A new perspective on the Propagation-Separation approach: Taking advantage of the propagation condition
Saskia Becker, Peter Math\'e

TL;DR
This paper offers a new perspective on the Propagation-Separation method by analyzing a simplified version without the memory step, introducing a novel strategy for the adaptation parameter to improve stability and propagation in local constant functions with sharp discontinuities.
Contribution
It provides a theoretical analysis of the simplified Propagation-Separation algorithm and proposes a new strategy for selecting the adaptation parameter to enhance performance.
Findings
The simplified algorithm maintains stability without the memory step.
A new adaptation parameter strategy improves propagation in discontinuous regions.

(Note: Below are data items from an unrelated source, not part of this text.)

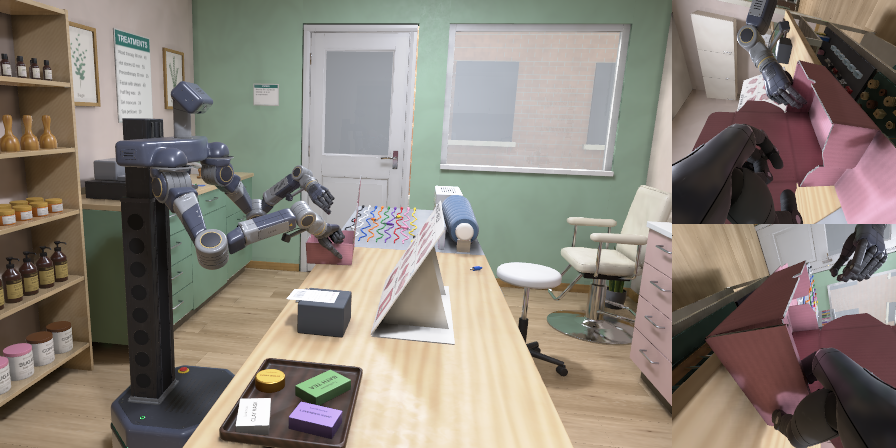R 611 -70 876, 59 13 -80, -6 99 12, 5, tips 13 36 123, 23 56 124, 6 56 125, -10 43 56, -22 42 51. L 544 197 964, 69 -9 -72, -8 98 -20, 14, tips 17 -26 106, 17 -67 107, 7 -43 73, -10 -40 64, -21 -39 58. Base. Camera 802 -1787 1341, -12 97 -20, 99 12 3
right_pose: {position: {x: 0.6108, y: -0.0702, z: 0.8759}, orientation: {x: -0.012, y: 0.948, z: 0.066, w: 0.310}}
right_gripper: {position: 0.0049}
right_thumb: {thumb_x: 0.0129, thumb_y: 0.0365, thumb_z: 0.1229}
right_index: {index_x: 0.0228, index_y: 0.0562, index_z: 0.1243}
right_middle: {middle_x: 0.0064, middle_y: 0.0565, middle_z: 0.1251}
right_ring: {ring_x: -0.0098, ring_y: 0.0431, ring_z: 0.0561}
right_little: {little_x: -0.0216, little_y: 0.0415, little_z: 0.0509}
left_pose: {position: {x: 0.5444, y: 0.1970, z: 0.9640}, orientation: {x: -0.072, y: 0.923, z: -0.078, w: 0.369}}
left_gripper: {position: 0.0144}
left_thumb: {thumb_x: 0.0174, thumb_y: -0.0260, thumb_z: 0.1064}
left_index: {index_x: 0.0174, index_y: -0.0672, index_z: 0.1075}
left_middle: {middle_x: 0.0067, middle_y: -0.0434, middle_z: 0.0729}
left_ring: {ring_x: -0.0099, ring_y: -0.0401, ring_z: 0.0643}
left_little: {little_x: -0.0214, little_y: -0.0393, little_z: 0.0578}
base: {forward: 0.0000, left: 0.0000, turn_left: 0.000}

Theoretical guarantees are established for local constant functions with sharp edges.
Abstract
The Propagation-Separation approach is an iterative procedure for pointwise estimation of local constant and local polynomial functions. The estimator is defined as a weighted mean of the observations with data-driven weights. Within homogeneous regions it ensures a similar behavior as non-adaptive smoothing (propagation), while avoiding smoothing among distinct regions (separation). In order to enable a proof of stability of estimates, the authors of the original study introduced an additional memory step aggregating the estimators of the successive iteration steps. Here, we study theoretical properties of the simplified algorithm, where the memory step is omitted. In particular, we introduce a new strategy for the choice of the adaptation parameter yielding propagation and stability for local constant functions with sharp discontinuities.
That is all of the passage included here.